There are plenty of ways to do it, for example:
cv::Mat rgbMatrix(480,640,CV_8UC3);
for (int i = 0; i < rgbMatrix.rows; i++)
for (int j = 0; j < rgbMatrix.cols; j++)
for (int k = 0; k < 3; k++)
rgbMatrix.at<cv::Vec3b>(i,j)[k] = value;
[k] here is the channel value.
To set the all the matrix elements to a specific value like 5 for example you can do this:
cv::Mat rgbMatrix2(cv::Size(480,640), CV_8UC3, cv::Scalar(5,5,5));
std::cout << rgbMatrix2 << std::endl;
Sorry I can't see your code since I am writing from iPhone.
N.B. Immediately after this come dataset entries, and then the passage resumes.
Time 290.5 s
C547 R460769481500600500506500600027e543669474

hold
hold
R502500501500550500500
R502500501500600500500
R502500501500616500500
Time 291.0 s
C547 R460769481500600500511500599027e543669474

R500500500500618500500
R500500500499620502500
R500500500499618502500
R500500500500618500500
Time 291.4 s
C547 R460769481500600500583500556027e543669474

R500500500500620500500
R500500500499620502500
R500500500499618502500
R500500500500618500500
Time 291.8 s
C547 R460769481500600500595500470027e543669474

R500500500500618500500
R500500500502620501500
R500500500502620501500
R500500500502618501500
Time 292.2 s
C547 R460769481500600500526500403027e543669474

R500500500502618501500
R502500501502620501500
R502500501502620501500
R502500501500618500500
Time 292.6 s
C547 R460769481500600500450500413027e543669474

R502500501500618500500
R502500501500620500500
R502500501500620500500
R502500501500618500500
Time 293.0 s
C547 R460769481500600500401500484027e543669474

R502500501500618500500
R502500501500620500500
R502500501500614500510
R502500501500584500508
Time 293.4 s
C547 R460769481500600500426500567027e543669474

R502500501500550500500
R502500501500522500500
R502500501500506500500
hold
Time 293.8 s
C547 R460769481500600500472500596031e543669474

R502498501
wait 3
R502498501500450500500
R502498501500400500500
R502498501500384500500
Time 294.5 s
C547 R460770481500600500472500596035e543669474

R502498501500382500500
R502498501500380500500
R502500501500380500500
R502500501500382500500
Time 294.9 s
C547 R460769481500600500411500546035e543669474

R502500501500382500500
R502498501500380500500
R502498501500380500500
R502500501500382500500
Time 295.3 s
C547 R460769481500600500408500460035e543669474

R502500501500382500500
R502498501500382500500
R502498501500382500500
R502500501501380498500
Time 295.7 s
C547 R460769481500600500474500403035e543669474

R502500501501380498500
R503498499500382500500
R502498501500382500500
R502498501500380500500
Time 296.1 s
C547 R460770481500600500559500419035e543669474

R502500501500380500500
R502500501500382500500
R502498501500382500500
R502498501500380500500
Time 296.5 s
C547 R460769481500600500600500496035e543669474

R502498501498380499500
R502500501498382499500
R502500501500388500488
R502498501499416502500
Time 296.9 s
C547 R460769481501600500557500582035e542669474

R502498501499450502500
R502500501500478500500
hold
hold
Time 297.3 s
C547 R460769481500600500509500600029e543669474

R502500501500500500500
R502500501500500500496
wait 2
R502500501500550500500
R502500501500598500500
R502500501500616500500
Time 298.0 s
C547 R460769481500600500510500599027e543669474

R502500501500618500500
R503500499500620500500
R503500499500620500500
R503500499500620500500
When you use 3 channel matrix you can get the pixel using:
Vec3b pix = rgbMatrix.at(row,col);
Now you can access channel using:
pix[0] = 255; pix[1] += pix[2];
P.s. Generally rgbMatrix pixel is of type vec3b or vec3d. Always cast image.at<> with relevant type
Very Simple using Vec3b - for uchar, Vec3i - for int, Vec3f - for float, Vec3d - for double
Mat rgbMatrix = Mat::zeros(480,640,CV_8UC1);
for (int i = 0; i < rgbMatrix.rows; i++)
{
for (int j = 0; j < rgbMatrix.cols; j++)
{
rgbMatrix.at<Vec3b>(i,j)[0] = *value0;
rgbMatrix.at<Vec3b>(i,j)[1] = *value1;
rgbMatrix.at<Vec3b>(i,j)[2] = *value2;
}
}
vector<cv::Point3f> xyzBuffer;
cv::Mat xyzBuffMat = cv::Mat(307200, 1, CV_32FC3);
for (int i = 0; i < xyzBuffer.size(); i++) {
xyzBuffMat.at<cv::Vec3f>(i, 1, 0) = xyzBuffer[i].x;
xyzBuffMat.at<cv::Vec3f>(i, 1, 1) = xyzBuffer[i].y;
xyzBuffMat.at<cv::Vec3f>(i, 1, 2) = xyzBuffer[i].z;
}
Here, 0, 1, and 2 are respectively the channels that store x, y and z values.